First Author  Yoshida T Year  1997
Journal  Circulation Volume  96
Issue  9 Suppl Pages  II-216-20
PubMed ID  9386101 Mgi Jnum  J:44499
Mgi Id  MGI:1100383 Citation  Yoshida T, et al. (1997) Glutathione peroxidase knockout mice are susceptible to myocardial ischemia reperfusion injury. Circulation 96(9 Suppl):II-216-20
abstractText  BACKGROUND: To test our hypothesis that intracellular antioxidant enzymes constitute a cellular defense against acute stress, we studied myocardial ischemia reperfusion injury in the setting of reduced level of glutathione peroxidase using GSHPx-1 gene knockout mice. METHODS: Knockout mice were developed by disrupting the coding sequence of GSHPx-1 gene after inserting a neomycin resistance gene derived from pMCIpol A into the EcoRI site located in exon 2. Isolated perfused hearts were prepared from two groups of mice-knockout and nontransgenic controls. A 4-0 silk was attached to the apex of the heart which in turn was attached to a force transducer. Hearts were perfused by the Langendorff mode, and after 20 minutes of stabilization subjected to 30 minutes of ischemia followed by 2 hours of reperfusion. The force developed by the heart (DF) and the first derivative of DF (dF/dt) were recorded. Creatine kinase (CK) release was measured in the perfusate and the infarct size was measured at the end of each experiment.

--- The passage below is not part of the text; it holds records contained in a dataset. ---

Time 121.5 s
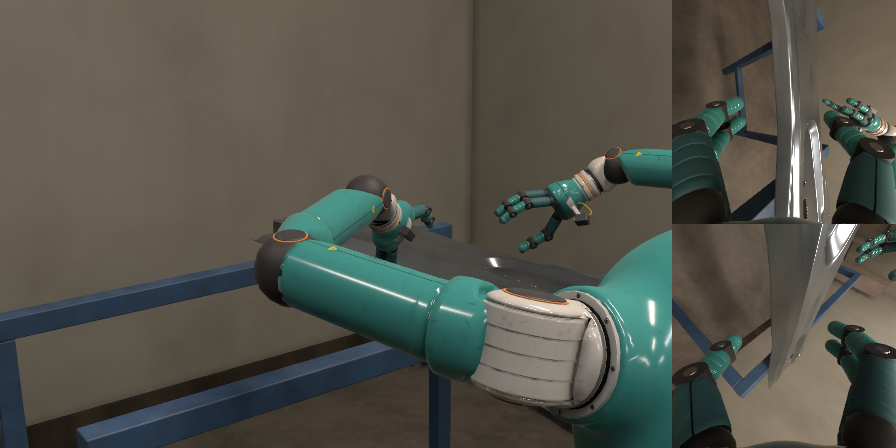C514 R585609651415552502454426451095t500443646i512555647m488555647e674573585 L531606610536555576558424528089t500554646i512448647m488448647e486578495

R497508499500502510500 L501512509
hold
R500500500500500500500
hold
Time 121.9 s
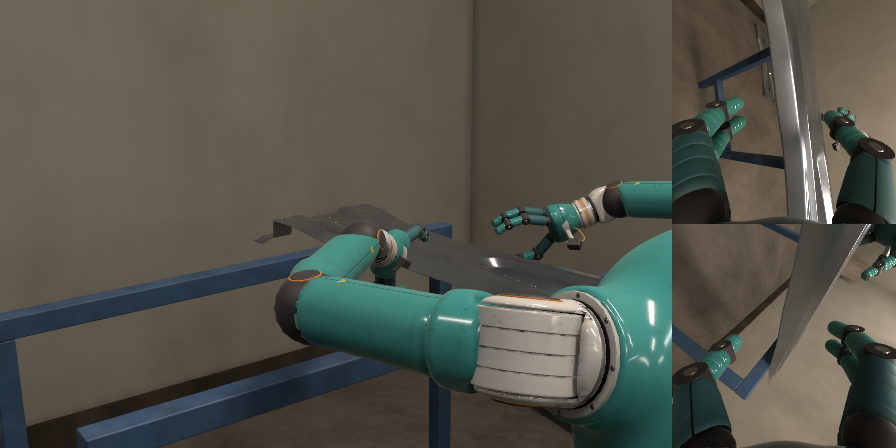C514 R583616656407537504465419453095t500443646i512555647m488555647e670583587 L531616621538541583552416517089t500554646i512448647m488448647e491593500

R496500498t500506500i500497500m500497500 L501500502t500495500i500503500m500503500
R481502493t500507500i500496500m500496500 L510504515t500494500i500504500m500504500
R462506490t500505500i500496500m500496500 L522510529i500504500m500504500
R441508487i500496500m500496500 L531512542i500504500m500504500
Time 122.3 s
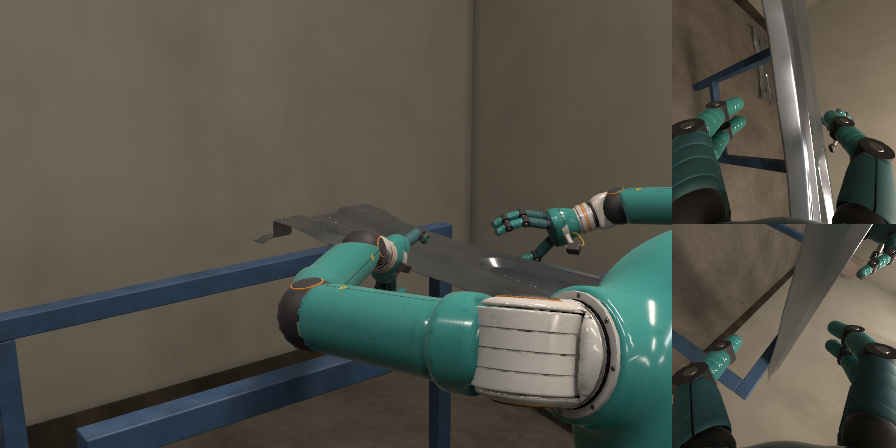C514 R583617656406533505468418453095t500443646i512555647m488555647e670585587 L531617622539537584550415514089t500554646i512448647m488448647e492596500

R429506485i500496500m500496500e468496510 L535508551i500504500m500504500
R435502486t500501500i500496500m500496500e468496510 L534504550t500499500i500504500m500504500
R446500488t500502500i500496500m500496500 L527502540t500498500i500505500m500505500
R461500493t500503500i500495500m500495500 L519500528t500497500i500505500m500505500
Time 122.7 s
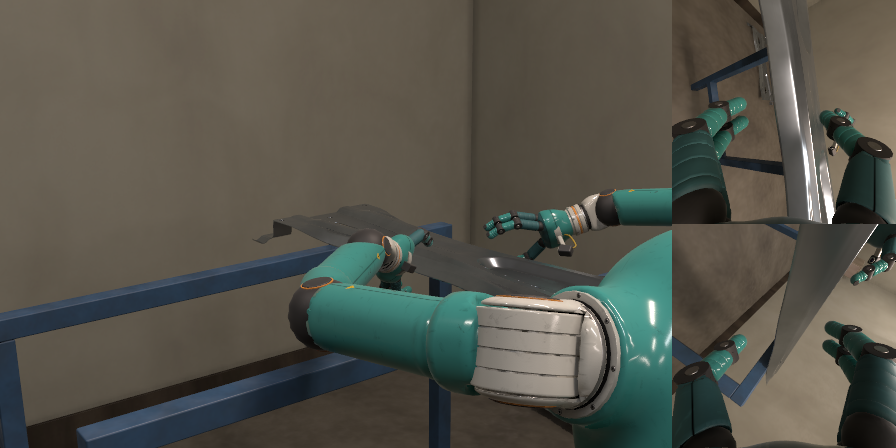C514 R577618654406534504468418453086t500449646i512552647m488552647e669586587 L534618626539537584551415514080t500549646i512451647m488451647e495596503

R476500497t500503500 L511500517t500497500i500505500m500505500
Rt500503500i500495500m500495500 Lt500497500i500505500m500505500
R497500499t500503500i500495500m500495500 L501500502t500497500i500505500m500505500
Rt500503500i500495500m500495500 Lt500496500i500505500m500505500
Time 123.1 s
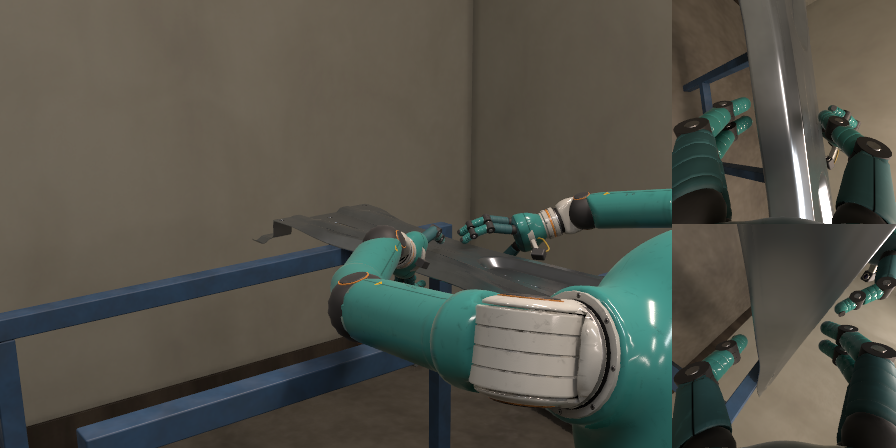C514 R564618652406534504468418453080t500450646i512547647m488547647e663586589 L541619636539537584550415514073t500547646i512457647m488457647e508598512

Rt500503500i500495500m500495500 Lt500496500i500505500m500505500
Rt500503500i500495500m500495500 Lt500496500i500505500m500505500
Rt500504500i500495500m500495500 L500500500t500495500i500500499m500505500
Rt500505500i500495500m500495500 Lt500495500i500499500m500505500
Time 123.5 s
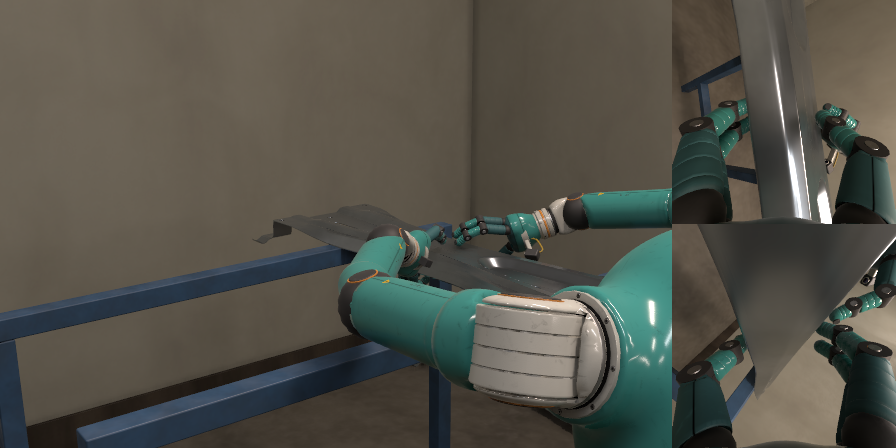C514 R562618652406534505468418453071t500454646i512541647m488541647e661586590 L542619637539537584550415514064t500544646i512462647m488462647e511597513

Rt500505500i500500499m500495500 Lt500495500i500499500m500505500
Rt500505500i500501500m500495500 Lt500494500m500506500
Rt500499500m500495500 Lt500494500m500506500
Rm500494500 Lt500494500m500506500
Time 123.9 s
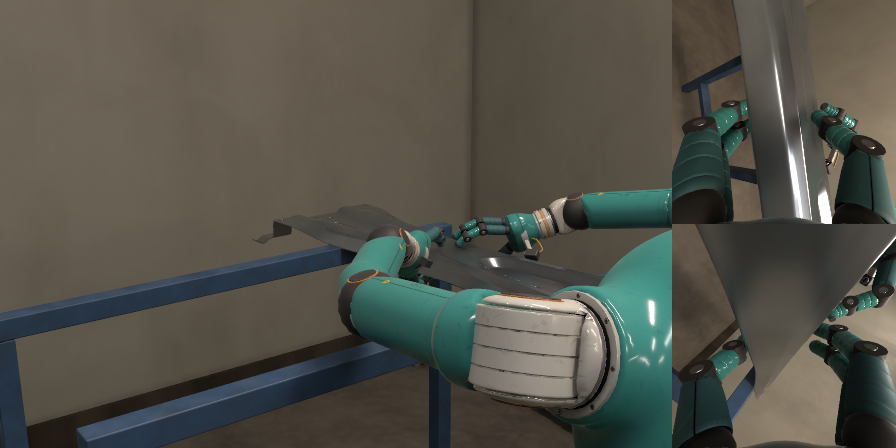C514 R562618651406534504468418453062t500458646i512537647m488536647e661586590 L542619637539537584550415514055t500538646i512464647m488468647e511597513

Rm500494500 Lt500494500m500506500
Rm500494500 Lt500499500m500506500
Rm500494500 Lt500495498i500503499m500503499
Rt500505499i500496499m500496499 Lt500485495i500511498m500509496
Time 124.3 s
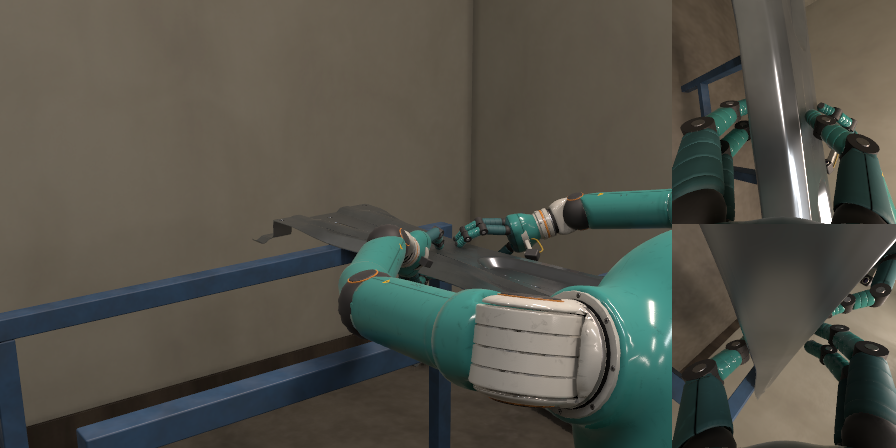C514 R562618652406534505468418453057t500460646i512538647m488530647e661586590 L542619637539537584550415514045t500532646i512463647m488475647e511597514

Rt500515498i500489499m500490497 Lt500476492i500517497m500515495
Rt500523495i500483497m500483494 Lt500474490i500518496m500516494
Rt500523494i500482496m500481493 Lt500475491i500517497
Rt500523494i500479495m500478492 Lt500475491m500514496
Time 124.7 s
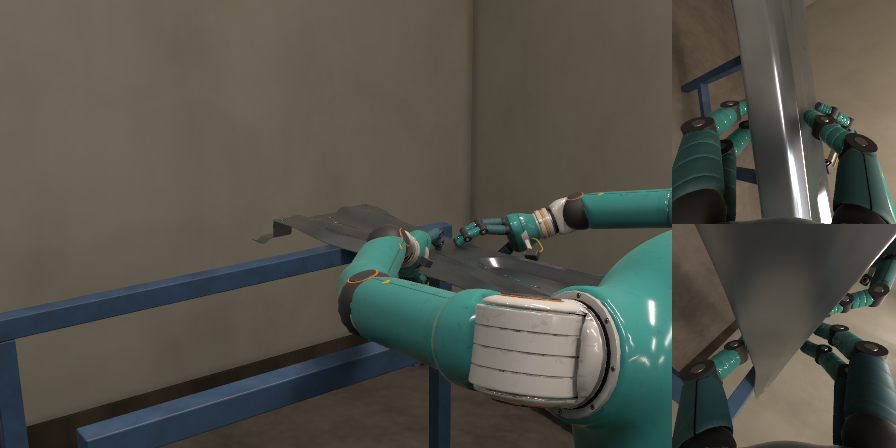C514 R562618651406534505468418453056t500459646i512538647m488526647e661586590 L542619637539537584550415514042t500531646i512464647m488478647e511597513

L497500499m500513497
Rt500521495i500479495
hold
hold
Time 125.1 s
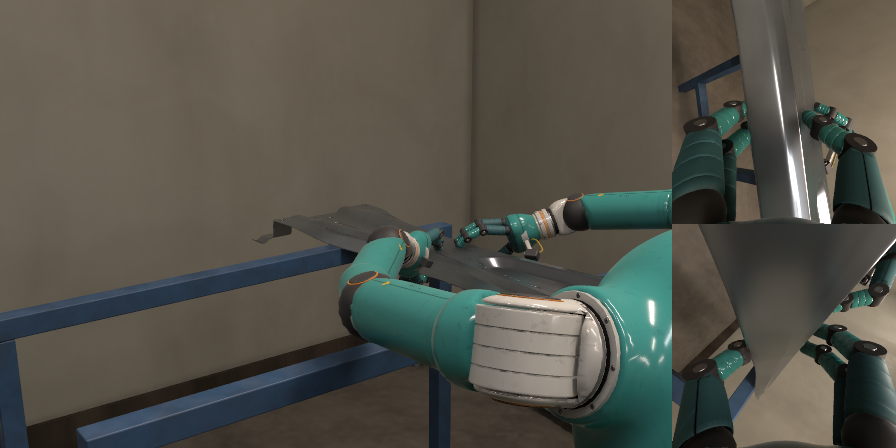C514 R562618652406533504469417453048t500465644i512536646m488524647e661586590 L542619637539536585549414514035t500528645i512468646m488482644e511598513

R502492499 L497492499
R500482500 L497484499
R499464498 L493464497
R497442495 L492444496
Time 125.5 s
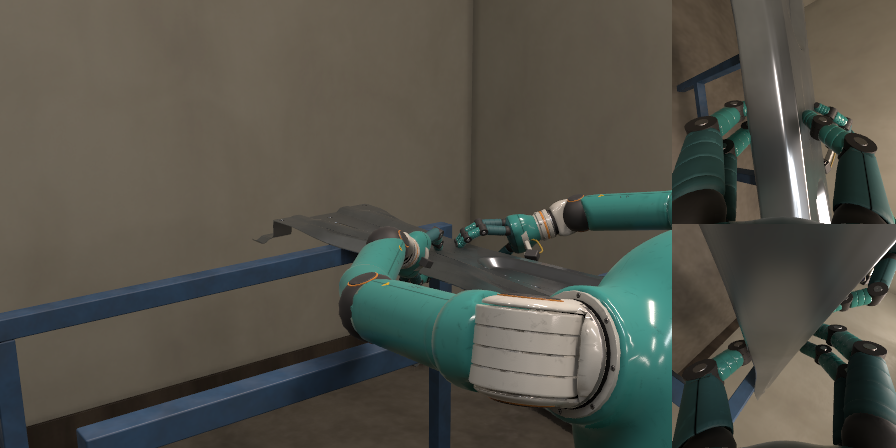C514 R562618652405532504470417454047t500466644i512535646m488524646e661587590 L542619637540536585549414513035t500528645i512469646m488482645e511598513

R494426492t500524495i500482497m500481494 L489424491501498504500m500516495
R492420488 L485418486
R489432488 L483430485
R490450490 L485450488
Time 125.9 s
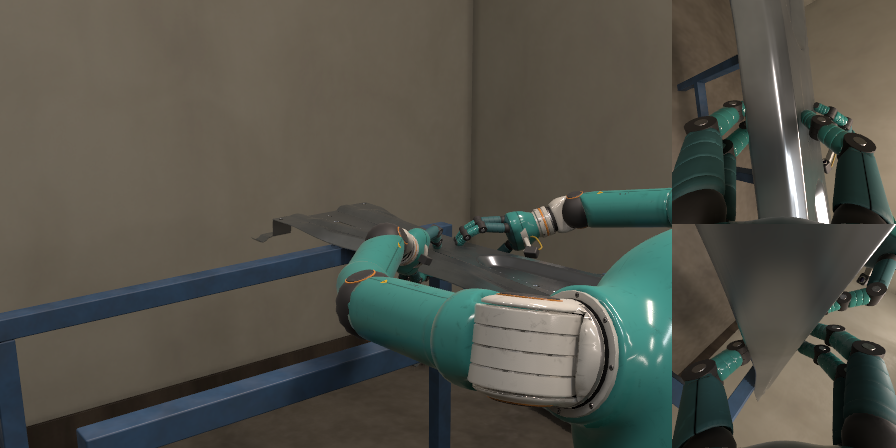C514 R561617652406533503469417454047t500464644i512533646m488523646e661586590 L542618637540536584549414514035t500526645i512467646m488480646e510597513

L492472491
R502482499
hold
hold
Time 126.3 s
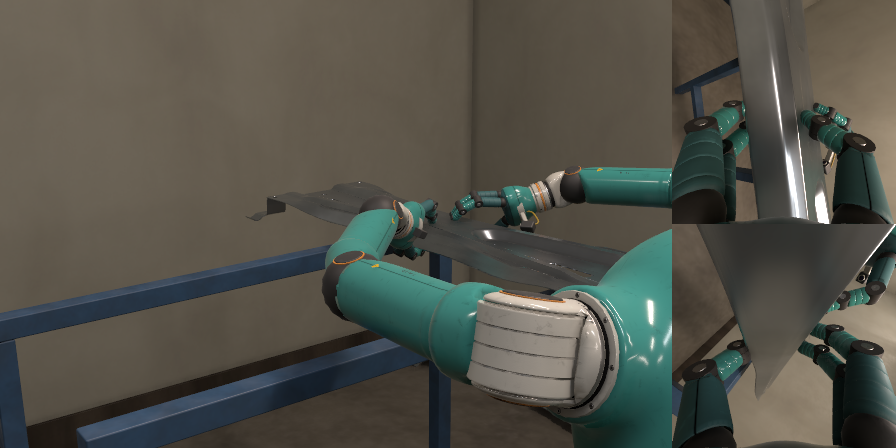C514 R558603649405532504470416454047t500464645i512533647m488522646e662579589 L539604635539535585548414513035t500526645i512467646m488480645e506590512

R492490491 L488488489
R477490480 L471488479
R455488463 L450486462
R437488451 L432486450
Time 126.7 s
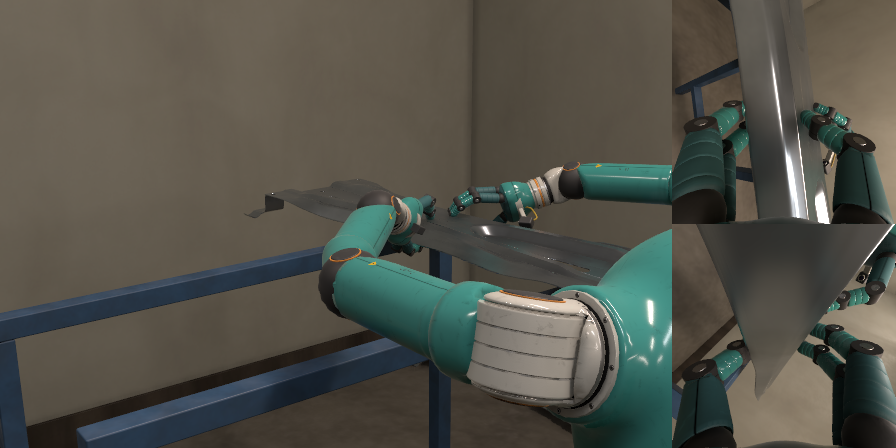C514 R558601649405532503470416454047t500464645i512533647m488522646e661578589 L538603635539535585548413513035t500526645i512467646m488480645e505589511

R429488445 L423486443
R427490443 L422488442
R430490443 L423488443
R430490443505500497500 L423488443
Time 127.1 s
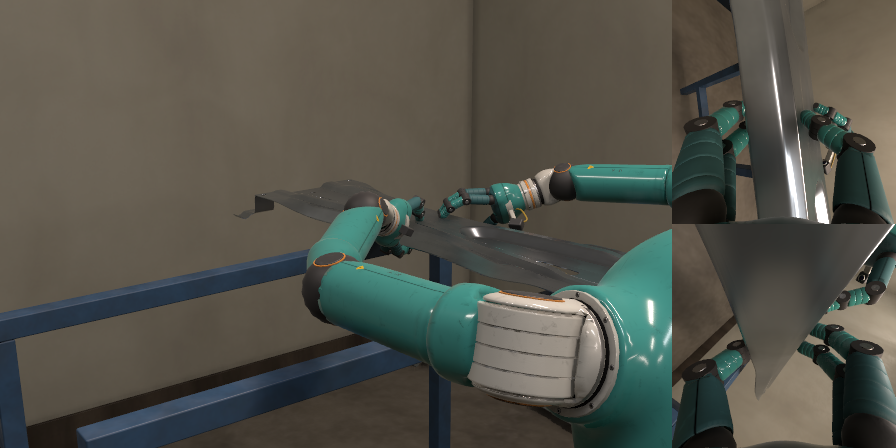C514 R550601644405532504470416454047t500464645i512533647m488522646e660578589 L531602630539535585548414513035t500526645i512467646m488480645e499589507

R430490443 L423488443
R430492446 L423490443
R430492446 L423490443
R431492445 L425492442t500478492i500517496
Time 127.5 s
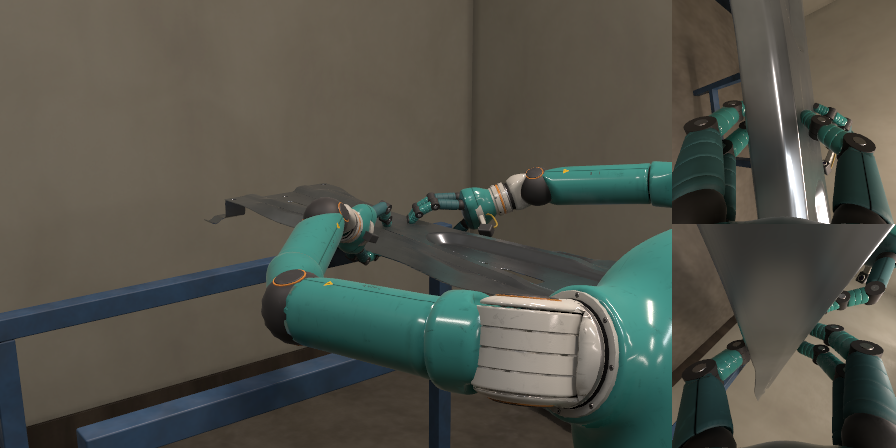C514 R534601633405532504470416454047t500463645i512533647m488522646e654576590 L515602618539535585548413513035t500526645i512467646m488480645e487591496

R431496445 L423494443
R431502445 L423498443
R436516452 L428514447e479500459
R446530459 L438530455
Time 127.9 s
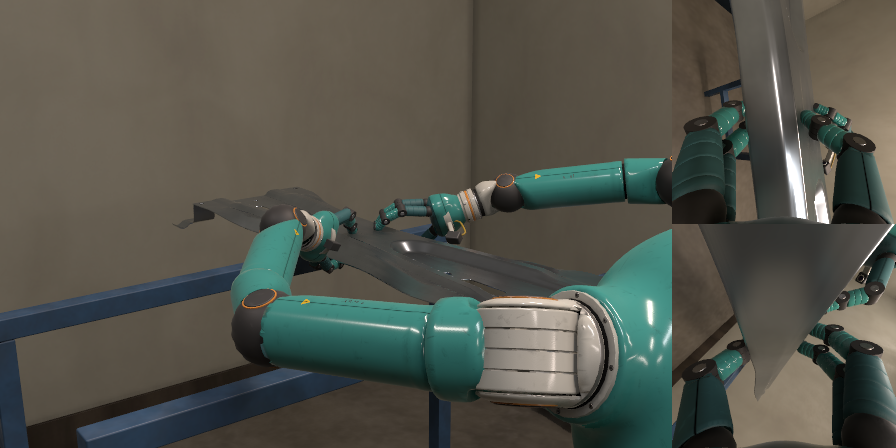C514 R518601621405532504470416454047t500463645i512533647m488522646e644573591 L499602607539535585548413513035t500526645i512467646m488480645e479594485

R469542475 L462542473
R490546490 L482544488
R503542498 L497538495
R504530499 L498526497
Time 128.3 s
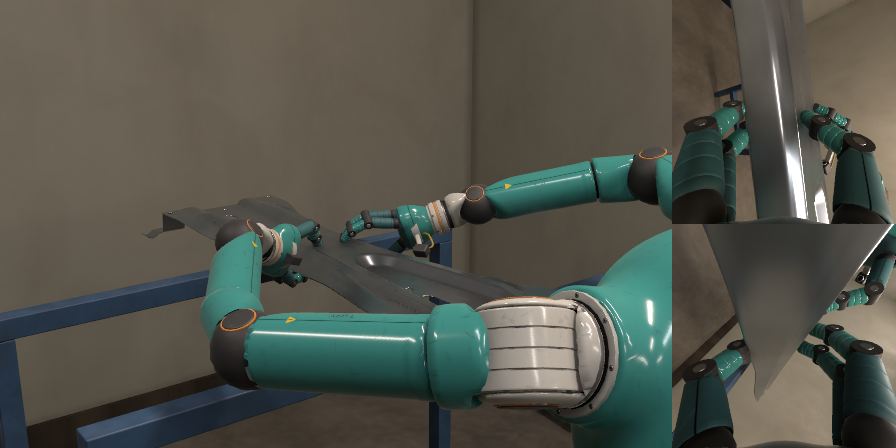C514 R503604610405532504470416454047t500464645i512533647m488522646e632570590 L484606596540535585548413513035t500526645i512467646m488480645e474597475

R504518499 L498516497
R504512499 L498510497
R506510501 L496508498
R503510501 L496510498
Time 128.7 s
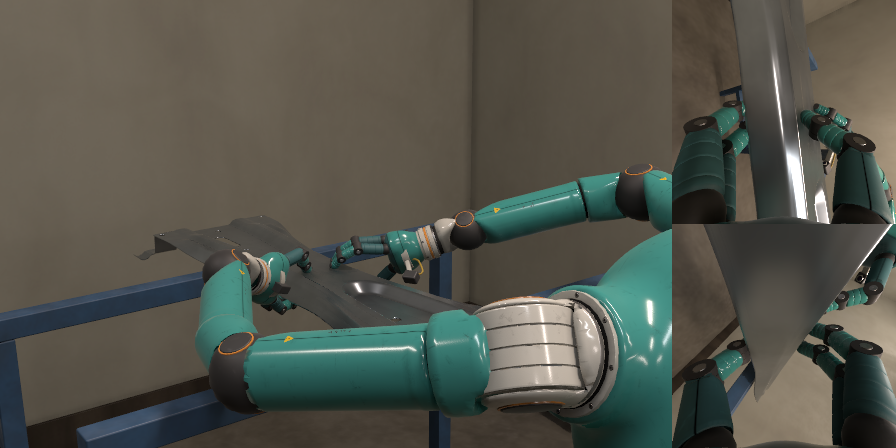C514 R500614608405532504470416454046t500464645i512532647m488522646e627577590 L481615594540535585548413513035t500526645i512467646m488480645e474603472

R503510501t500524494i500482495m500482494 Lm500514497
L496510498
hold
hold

RESULTS: For both GSHPx-1 knockout and nontransgenic control groups, DF and dF/dt were significantly lower during early postischemic reperfusion compared with baseline, but these values were significantly higher for the control group than the knockout mice throughout most of the reperfusion period. CK release from the heart increased during reperfusion for both groups, but this increase was significantly lower for the control group. The infarct size was also smaller for the control mice as compared with knockouts. CONCLUSIONS: The results indicate that the knockout mice are more susceptible to ischemia reperfusion injury, suggesting the importance of GSHPx-1 gene in myocardial protection from ischemic reperfusion injury.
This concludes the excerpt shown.